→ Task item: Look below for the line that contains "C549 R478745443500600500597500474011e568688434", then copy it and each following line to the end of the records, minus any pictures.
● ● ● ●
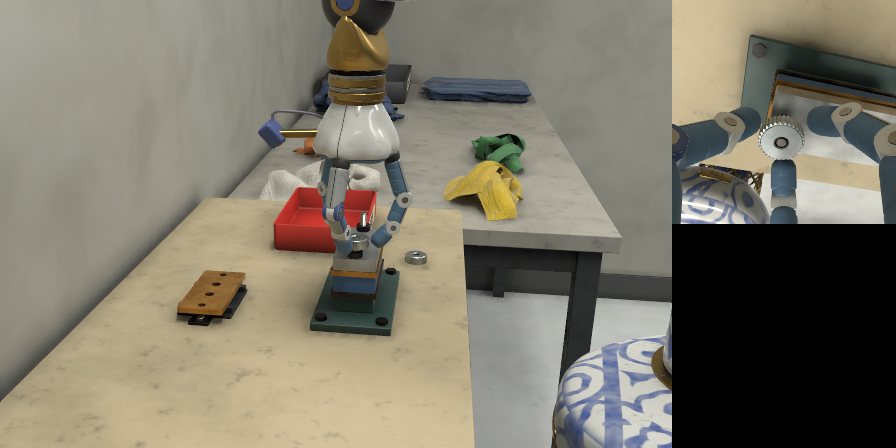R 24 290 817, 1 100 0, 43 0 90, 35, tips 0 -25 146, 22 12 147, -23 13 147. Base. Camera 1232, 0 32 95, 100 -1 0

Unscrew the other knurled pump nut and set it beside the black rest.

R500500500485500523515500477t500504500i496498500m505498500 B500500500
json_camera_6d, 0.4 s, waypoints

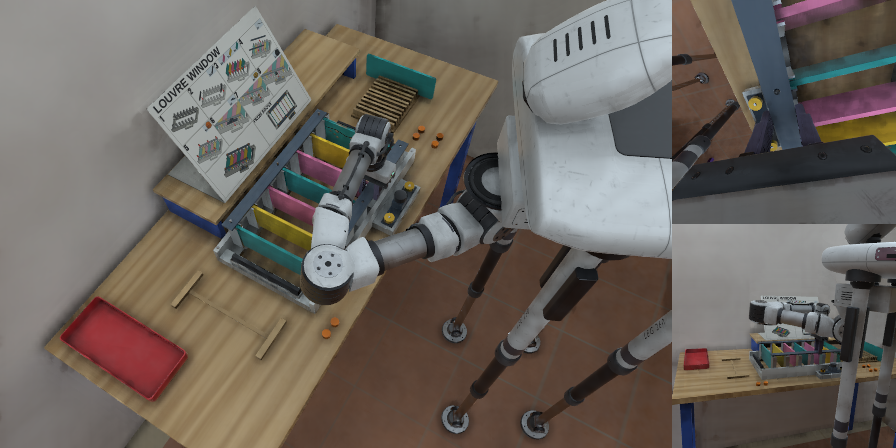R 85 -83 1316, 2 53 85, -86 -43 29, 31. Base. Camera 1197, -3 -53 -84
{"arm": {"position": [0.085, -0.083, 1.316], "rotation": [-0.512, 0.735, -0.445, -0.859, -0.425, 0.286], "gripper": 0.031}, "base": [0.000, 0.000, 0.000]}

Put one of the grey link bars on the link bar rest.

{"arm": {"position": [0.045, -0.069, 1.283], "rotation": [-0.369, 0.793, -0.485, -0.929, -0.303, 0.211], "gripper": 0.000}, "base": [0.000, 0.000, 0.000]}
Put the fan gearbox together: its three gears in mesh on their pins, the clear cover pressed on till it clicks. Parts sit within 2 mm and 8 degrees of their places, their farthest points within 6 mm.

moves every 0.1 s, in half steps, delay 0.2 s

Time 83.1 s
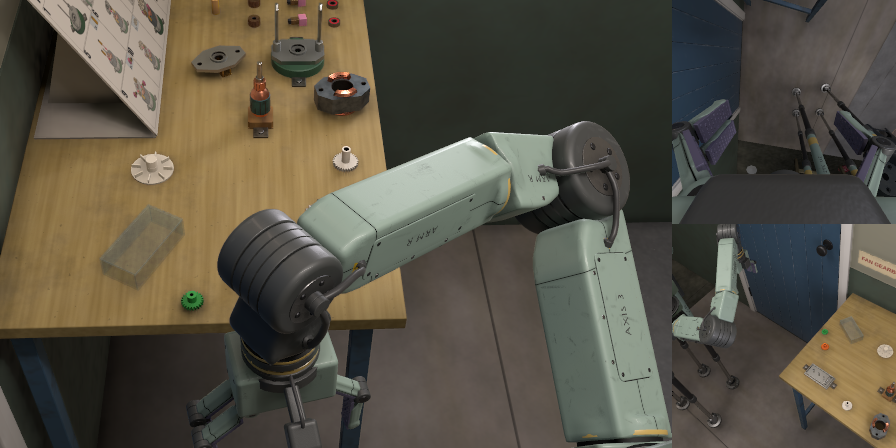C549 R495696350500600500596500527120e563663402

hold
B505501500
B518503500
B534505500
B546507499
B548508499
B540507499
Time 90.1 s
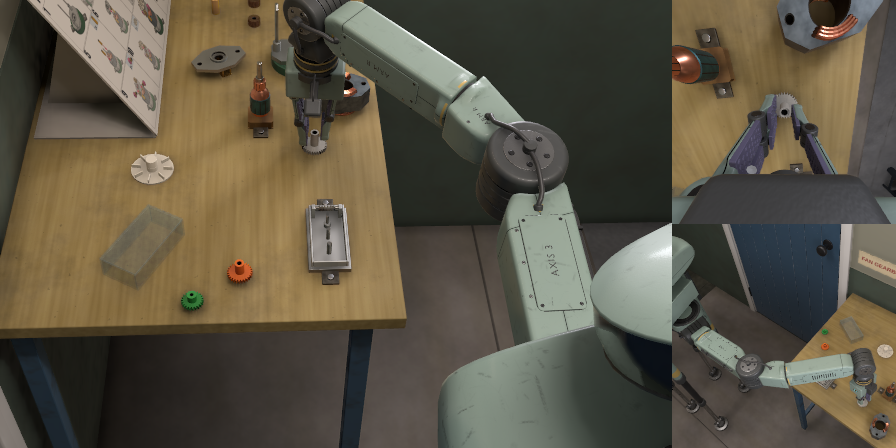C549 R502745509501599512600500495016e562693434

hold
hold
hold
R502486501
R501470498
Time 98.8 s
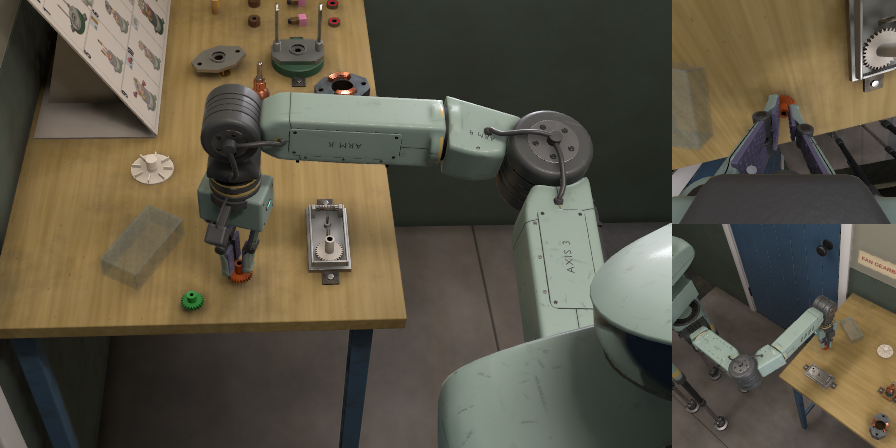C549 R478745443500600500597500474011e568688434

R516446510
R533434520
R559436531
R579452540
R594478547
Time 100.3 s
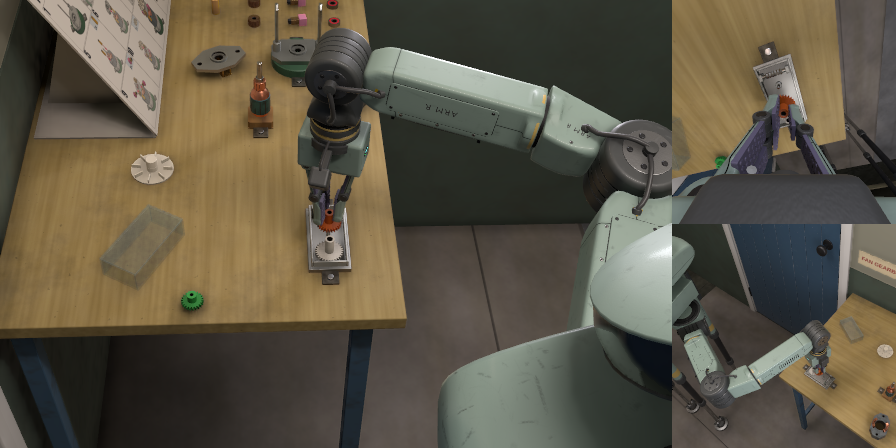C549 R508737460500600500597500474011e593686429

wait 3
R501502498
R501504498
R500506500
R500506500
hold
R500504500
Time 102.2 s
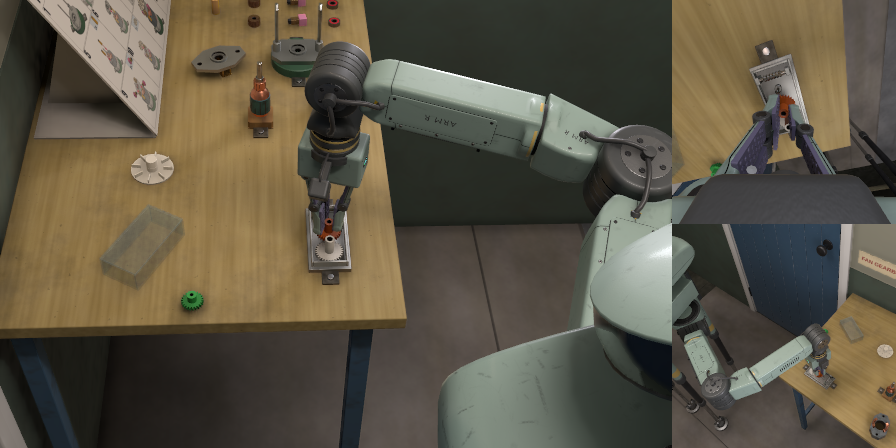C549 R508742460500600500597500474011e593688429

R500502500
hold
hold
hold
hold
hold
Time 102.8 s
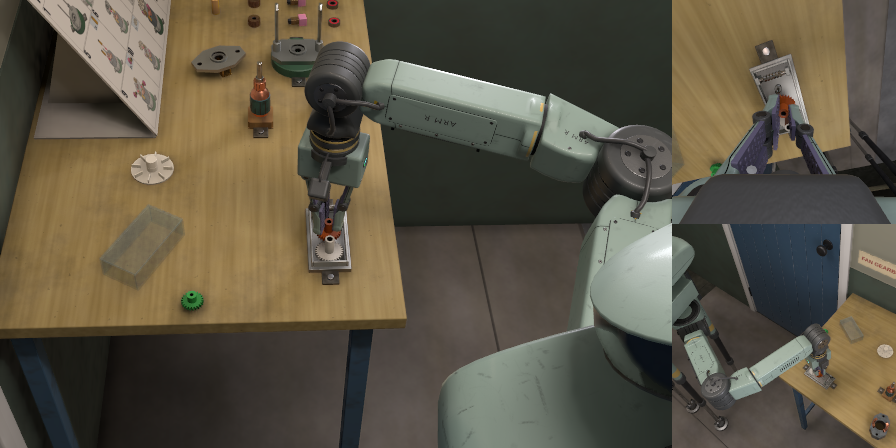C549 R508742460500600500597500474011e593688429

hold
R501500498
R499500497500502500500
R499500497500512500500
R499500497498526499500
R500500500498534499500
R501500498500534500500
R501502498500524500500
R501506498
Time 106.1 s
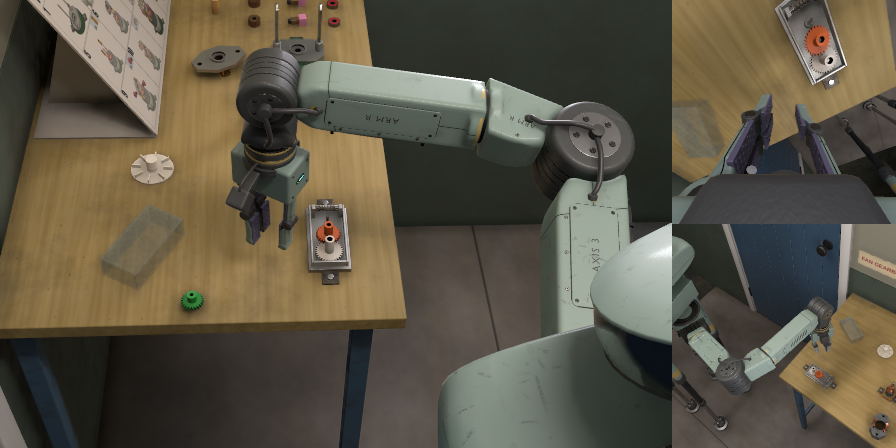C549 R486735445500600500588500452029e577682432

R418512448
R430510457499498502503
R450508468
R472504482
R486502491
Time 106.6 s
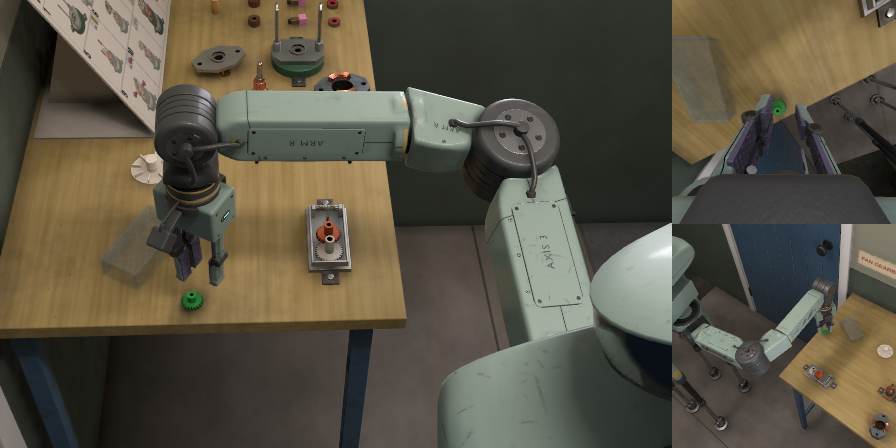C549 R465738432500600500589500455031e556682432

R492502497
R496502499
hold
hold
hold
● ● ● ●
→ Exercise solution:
C549 R478745443500600500597500474011e568688434

R516446510
R533434520
R559436531
R579452540
R594478547
Time 100.3 s
C549 R508737460500600500597500474011e593686429

wait 3
R501502498
R501504498
R500506500
R500506500
hold
R500504500
Time 102.2 s
C549 R508742460500600500597500474011e593688429

R500502500
hold
hold
hold
hold
hold
Time 102.8 s
C549 R508742460500600500597500474011e593688429

hold
R501500498
R499500497500502500500
R499500497500512500500
R499500497498526499500
R500500500498534499500
R501500498500534500500
R501502498500524500500
R501506498
Time 106.1 s
C549 R486735445500600500588500452029e577682432

R418512448
R430510457499498502503
R450508468
R472504482
R486502491
Time 106.6 s
C549 R465738432500600500589500455031e556682432

R492502497
R496502499
hold
hold
hold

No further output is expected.